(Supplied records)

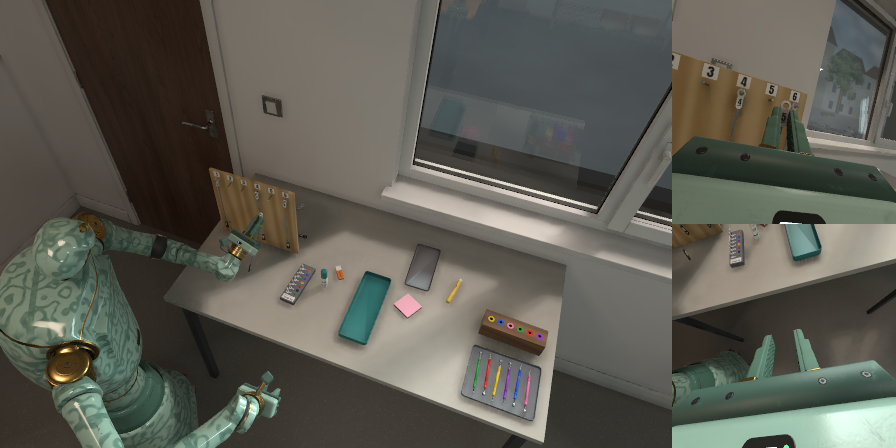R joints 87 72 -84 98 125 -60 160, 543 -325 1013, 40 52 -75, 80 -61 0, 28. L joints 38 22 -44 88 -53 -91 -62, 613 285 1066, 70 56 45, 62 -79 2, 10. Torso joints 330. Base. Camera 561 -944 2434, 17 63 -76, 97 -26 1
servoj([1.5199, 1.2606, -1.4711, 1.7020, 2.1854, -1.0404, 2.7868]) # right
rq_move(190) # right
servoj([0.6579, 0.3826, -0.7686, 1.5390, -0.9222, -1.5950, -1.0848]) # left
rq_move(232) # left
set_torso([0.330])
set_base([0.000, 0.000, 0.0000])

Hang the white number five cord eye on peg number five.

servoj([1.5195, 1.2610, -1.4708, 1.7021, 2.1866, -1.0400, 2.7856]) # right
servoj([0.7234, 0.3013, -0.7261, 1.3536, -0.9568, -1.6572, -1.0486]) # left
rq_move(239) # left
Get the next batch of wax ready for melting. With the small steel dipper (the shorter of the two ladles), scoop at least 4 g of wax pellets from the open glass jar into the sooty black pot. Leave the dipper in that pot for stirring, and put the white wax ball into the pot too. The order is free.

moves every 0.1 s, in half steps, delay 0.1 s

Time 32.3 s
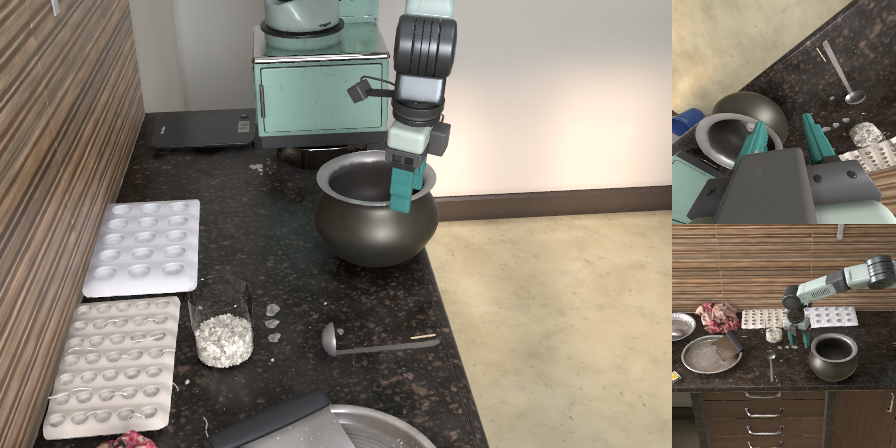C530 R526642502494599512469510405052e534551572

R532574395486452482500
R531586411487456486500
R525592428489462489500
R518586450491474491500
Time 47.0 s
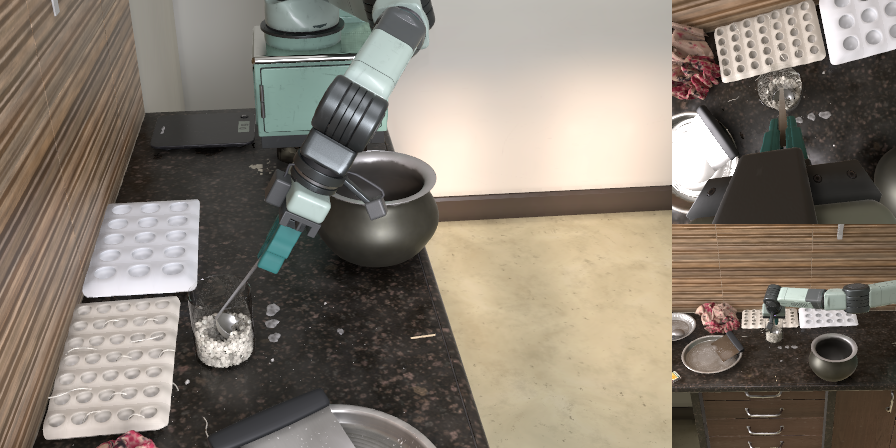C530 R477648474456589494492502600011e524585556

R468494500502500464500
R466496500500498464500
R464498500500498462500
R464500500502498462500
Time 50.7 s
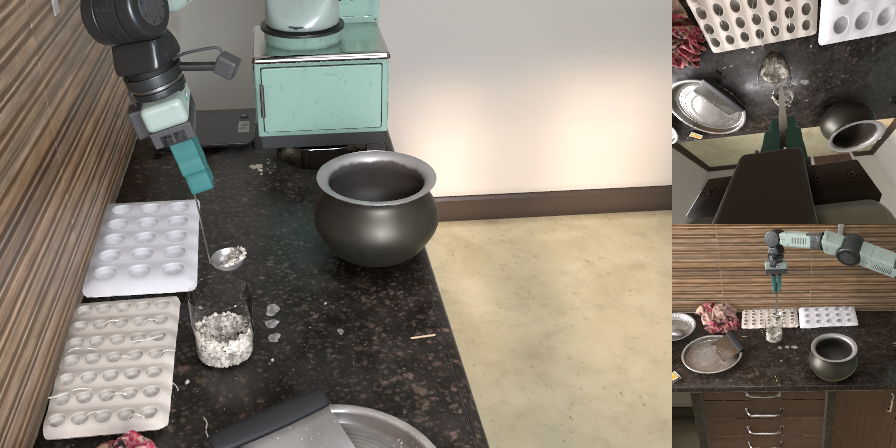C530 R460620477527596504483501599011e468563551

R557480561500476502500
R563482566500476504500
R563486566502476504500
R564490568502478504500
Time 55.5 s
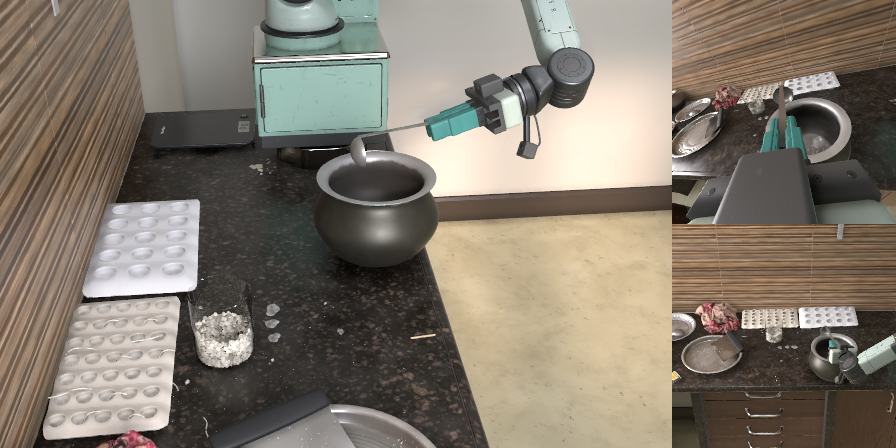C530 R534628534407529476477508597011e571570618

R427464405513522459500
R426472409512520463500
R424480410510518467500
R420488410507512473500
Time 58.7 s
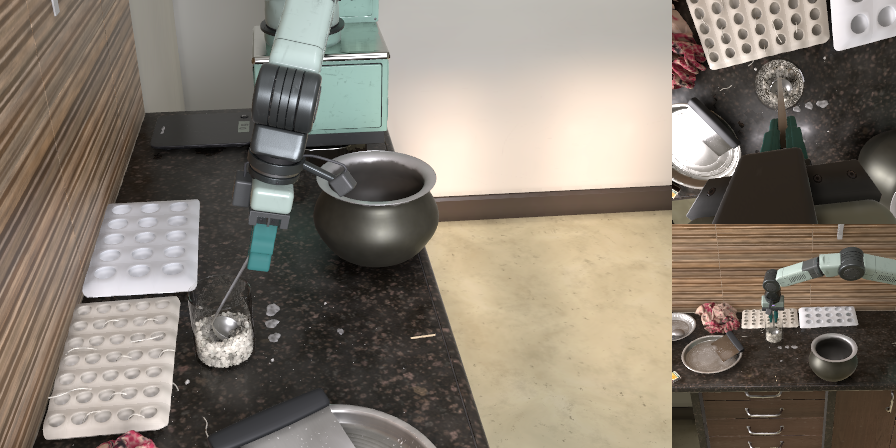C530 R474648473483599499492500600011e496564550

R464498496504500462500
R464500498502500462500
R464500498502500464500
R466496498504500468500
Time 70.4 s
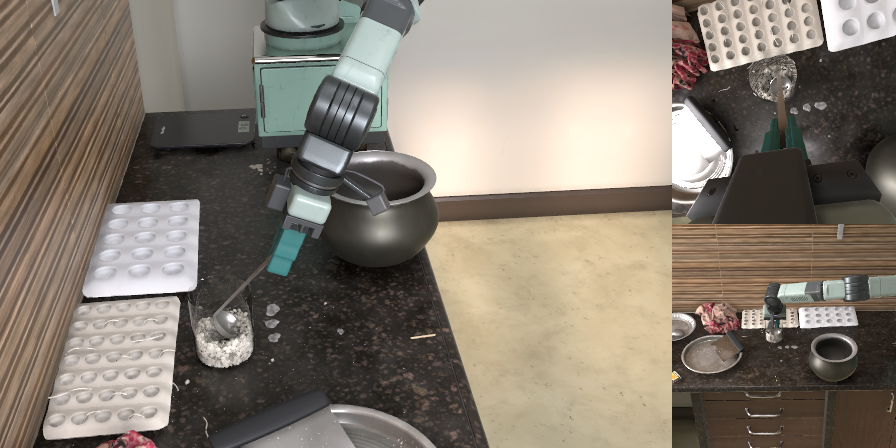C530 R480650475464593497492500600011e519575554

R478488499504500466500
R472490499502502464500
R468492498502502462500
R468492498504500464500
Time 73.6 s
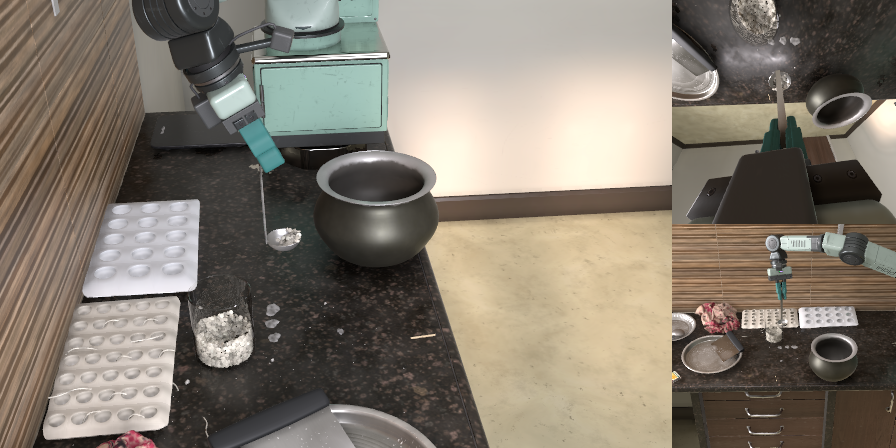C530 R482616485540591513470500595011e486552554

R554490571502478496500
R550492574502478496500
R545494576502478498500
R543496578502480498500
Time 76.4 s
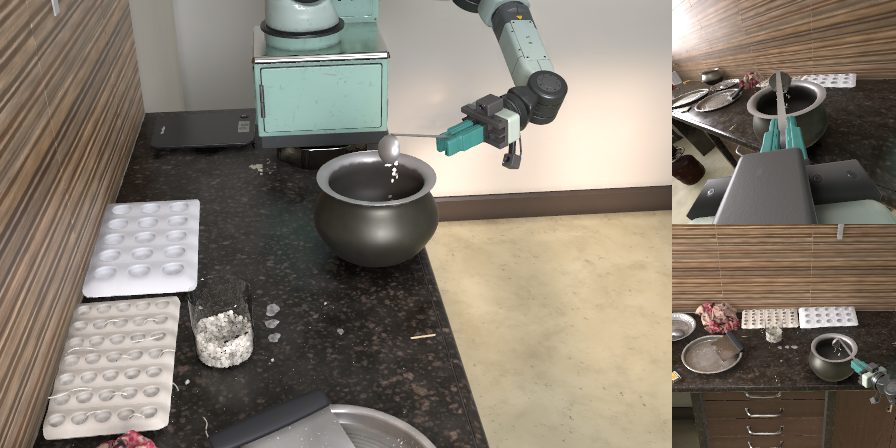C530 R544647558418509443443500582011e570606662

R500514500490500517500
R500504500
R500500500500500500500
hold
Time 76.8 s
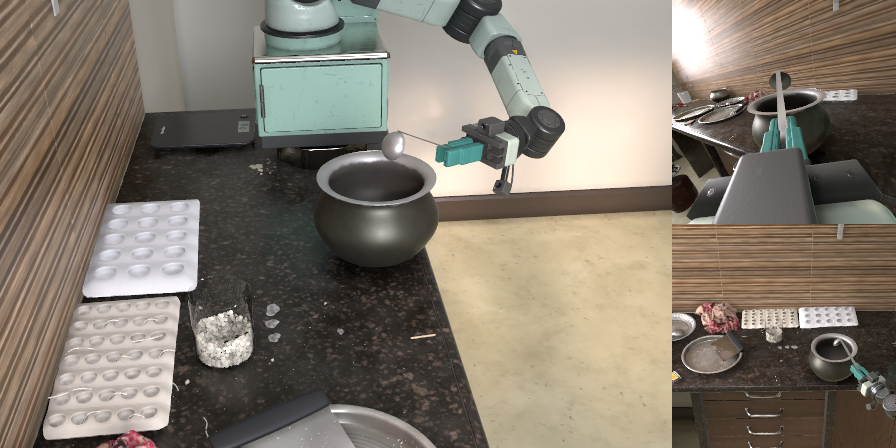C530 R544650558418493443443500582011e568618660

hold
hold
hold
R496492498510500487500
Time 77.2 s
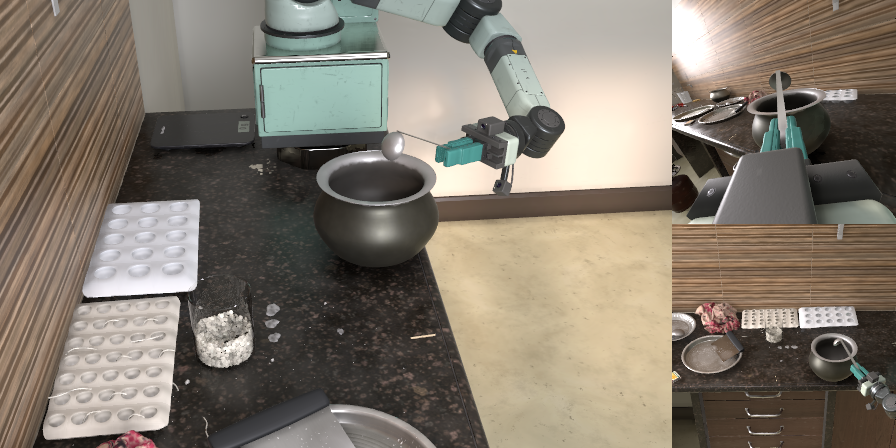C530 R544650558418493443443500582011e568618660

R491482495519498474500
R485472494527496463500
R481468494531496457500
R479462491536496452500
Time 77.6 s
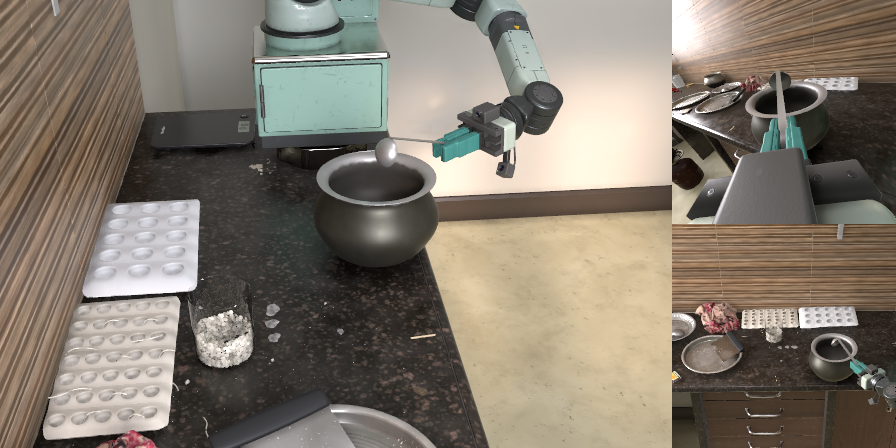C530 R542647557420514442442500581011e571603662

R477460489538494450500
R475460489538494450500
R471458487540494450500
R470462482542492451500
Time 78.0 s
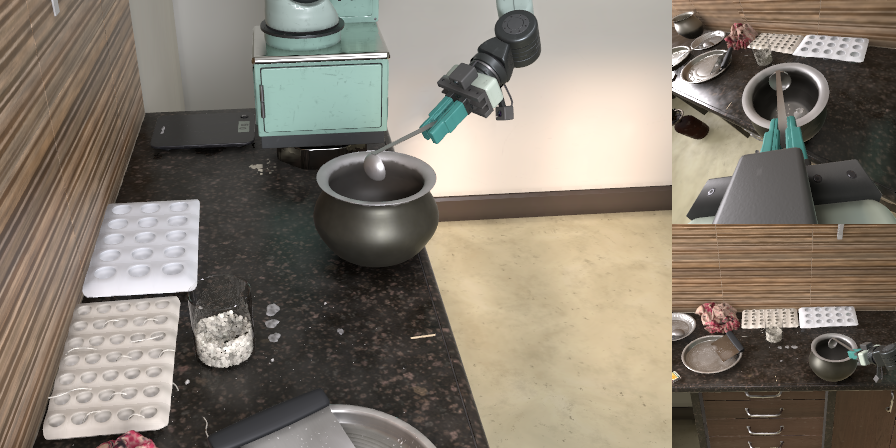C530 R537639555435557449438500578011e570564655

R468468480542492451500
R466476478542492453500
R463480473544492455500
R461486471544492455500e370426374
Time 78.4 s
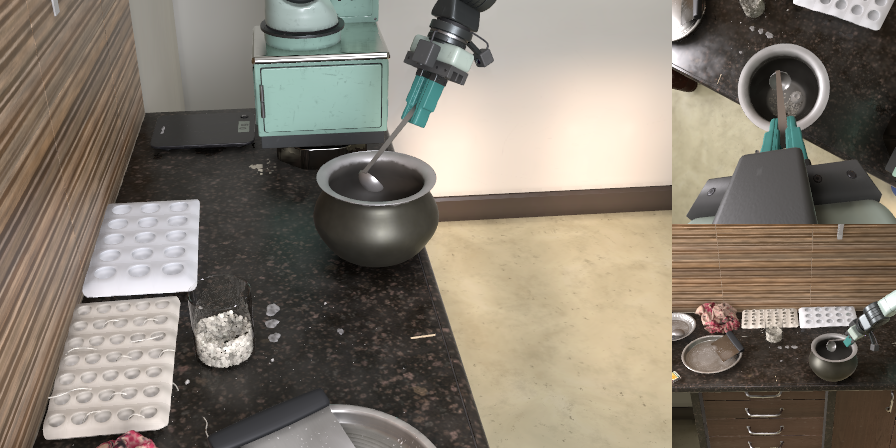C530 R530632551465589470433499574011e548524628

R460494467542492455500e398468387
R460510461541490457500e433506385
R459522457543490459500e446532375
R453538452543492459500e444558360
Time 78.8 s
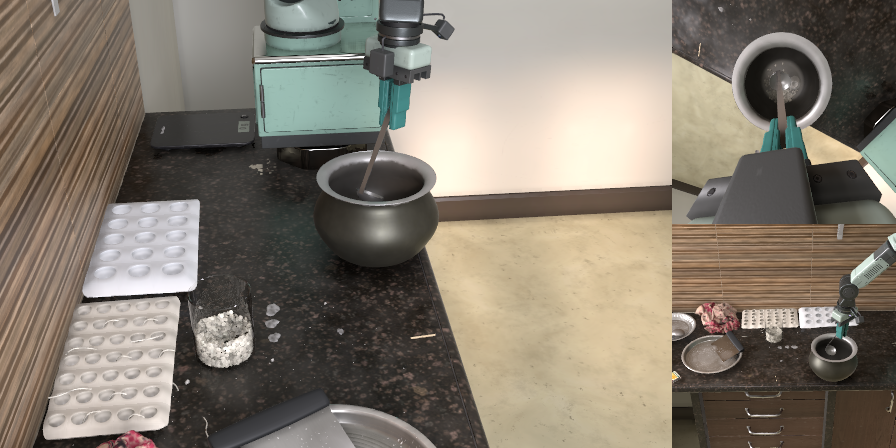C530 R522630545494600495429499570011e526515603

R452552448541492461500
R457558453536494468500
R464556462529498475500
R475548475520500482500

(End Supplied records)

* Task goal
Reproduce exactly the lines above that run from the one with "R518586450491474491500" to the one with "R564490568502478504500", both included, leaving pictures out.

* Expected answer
R518586450491474491500
Time 47.0 s
C530 R477648474456589494492502600011e524585556

R468494500502500464500
R466496500500498464500
R464498500500498462500
R464500500502498462500
Time 50.7 s
C530 R460620477527596504483501599011e468563551

R557480561500476502500
R563482566500476504500
R563486566502476504500
R564490568502478504500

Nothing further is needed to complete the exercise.